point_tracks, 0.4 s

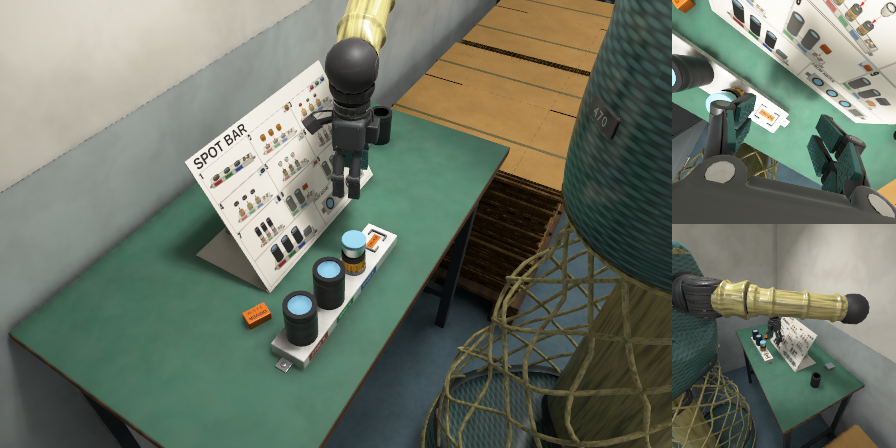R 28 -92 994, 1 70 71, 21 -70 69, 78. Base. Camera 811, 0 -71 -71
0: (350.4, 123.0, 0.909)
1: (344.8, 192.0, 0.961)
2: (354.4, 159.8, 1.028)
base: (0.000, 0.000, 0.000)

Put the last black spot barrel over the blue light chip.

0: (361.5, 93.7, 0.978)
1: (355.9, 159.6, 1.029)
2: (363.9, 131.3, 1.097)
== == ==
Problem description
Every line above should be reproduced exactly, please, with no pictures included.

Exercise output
point_tracks, 0.4 s

R 28 -92 994, 1 70 71, 21 -70 69, 78. Base. Camera 811, 0 -71 -71
0: (350.4, 123.0, 0.909)
1: (344.8, 192.0, 0.961)
2: (354.4, 159.8, 1.028)
base: (0.000, 0.000, 0.000)

Put the last black spot barrel over the blue light chip.

0: (361.5, 93.7, 0.978)
1: (355.9, 159.6, 1.029)
2: (363.9, 131.3, 1.097)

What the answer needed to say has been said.